Sie gehen in die Küche hinüber – da steht Chamotte auf einem Tisch, nur mit einer roten Badehose bekleidet, und der Henker ist damit beschäftigt, ihn von oben bis unten schwarz anzustreichen. Nur das eine Bein ist noch weiß, der arme Junge bietet einen merkwürdigen Anblick und wird etwas verlegen, als er seinen Gebieter sieht.

»Wenn ihm nur die Farbe nicht schadet« – meint Susanna mütterlich besorgt – »wir haben ihm ein anderes Kostüm vorgeschlagen, aber er wollte durchaus ein richtiger Sklave sein.«

»Das ist meine Biographie,« bemerkt Chamotte bescheiden.

»O Chamotte, du bist zum Wahnmochinger geboren,« sagt Susanna.

»Adrian, – Sie schauen ihn so verzückt an, als ob Sie ein Gedicht machen wollten, – vielleicht das Gedicht, das Ihnen endlich den Eintritt zum Tempel verschafft.«

Adrian, der Herr mit dem Zwicker, der sich in eine Toga hüllt und trotzdem aussieht, als ob er eigentlich in den Frack gehörte – lächelt arrogant und beginnt sofort in feierlich getragenem Ton zu improvisieren:

Der schwarze Sklave, der den Becher trug,
Empfing die Farbe aus des Henkers Hand;
Er hieß Chamotte – – –

Das Weitere habe ich nicht behalten – man erzählte mir, daß Adrian an einem Gedichtband arbeitet und danach strebt, unter die Auserwählten des Hoffmannschen Kreises aufgenommen zu werden.

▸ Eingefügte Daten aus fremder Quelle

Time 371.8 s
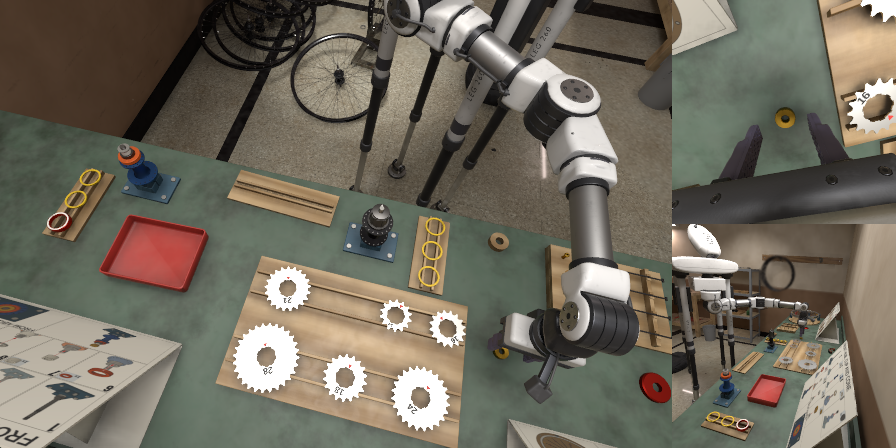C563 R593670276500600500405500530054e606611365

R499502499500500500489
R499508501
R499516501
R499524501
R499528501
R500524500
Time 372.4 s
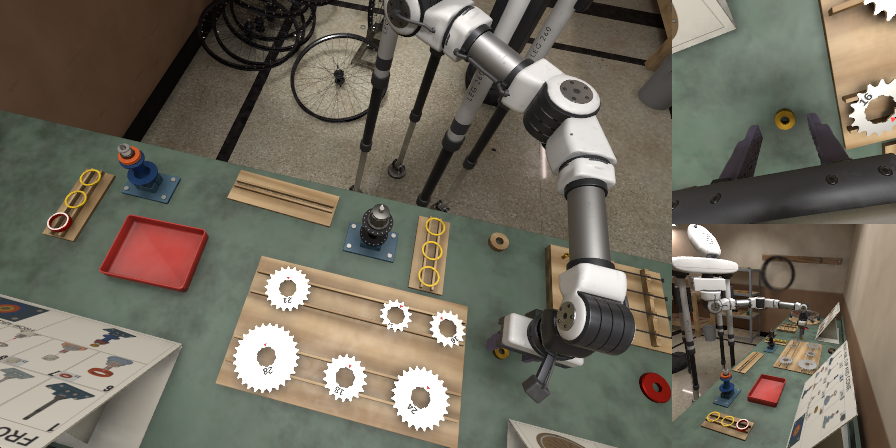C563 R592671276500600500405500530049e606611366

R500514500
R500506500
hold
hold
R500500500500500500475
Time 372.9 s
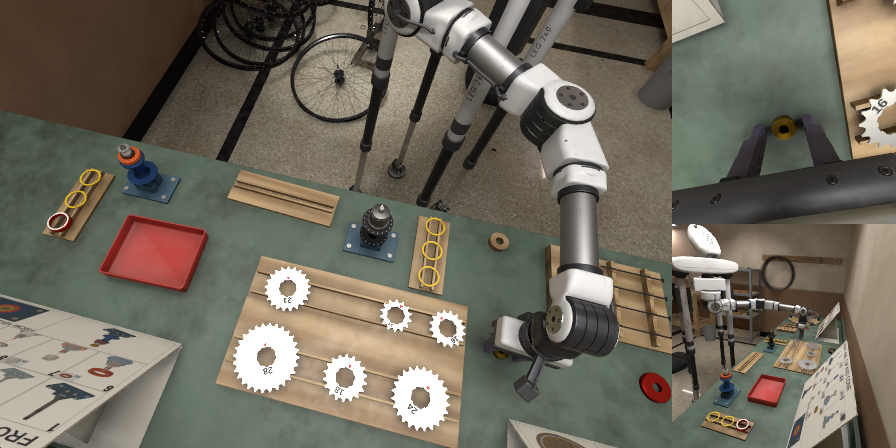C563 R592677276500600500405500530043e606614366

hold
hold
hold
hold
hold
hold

Aber bisher habe er sich seine Chancen immer wieder durch irgendeine Unvorsichtigkeit verdorben.

Ich fand ihn sehr liebenswürdig – munter und gesprächig – und er hat wohl auch Herz. Auf dem Wege zum Fest saß ich mit ihm und Maria im Fiaker. Sie dachte noch über meinen Namen nach, und wir sprachen darüber. Ich sagte, daß ich Chamotte beneide – wie fröhlich und selbstverständlich kann einer durch die Welt gehen, wenn er so gerufen wird; er tut sich leicht mit seiner Biographie. Chamotte, – das klingt so, als ob ihm die reifen Früchte von selbst aus den Bäumen herabfallen müßten – und obendrein ist es nicht einmal sein wirklicher Name.